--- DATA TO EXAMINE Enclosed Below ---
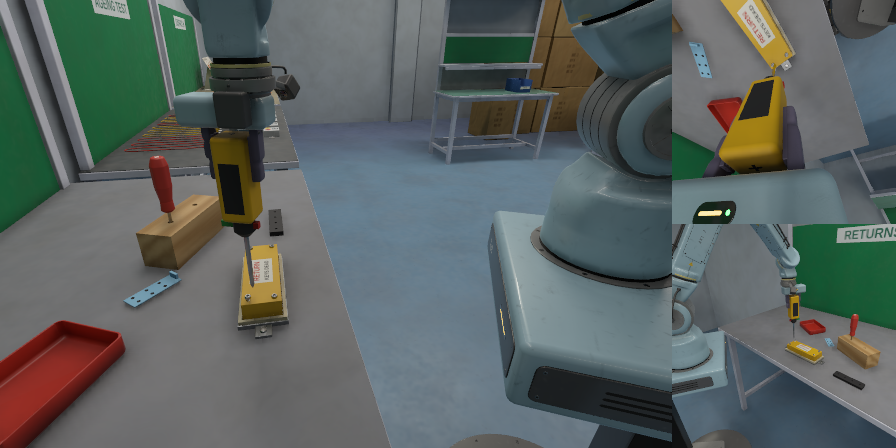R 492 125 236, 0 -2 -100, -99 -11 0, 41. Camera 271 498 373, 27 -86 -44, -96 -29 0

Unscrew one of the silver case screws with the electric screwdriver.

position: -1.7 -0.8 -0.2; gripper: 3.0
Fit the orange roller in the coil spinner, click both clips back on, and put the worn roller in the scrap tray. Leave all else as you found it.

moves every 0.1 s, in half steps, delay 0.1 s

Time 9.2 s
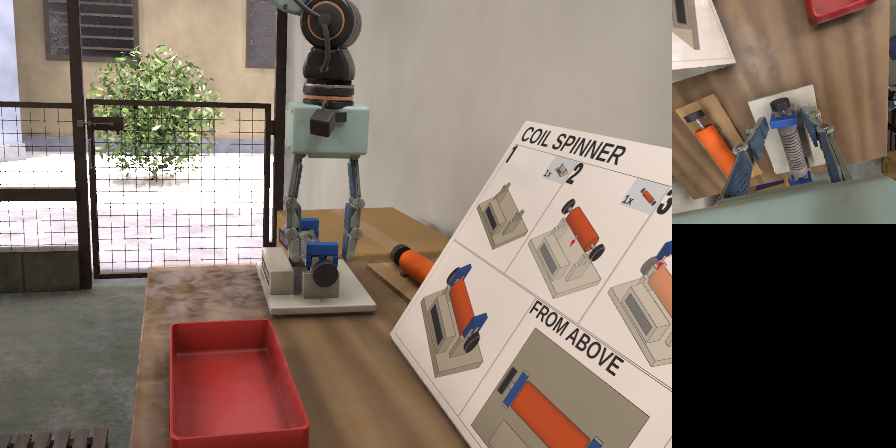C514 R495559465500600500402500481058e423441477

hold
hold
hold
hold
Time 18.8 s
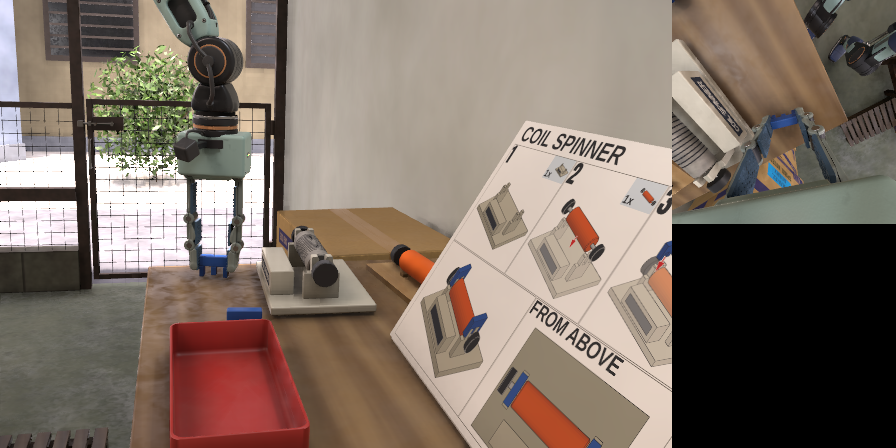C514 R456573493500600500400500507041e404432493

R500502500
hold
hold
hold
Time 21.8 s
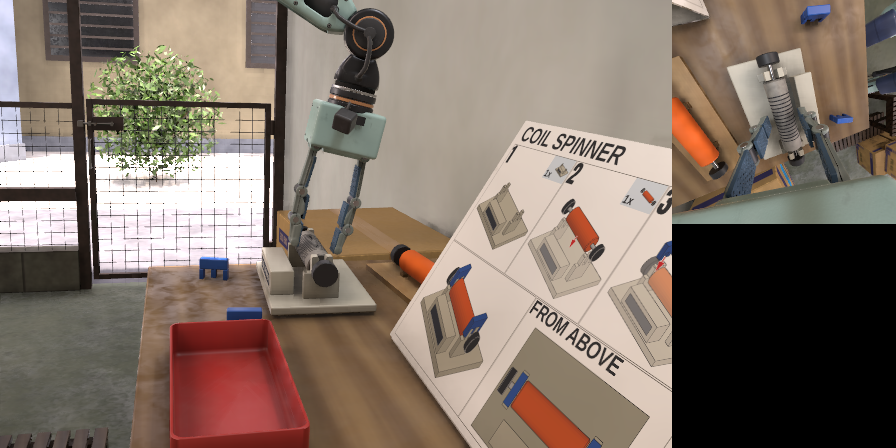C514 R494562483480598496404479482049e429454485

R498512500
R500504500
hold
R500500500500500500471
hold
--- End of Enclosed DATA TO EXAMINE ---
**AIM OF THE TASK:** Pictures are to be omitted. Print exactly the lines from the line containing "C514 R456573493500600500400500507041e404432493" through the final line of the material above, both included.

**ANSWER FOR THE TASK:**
C514 R456573493500600500400500507041e404432493

R500502500
hold
hold
hold
Time 21.8 s
C514 R494562483480598496404479482049e429454485

R498512500
R500504500
hold
R500500500500500500471
hold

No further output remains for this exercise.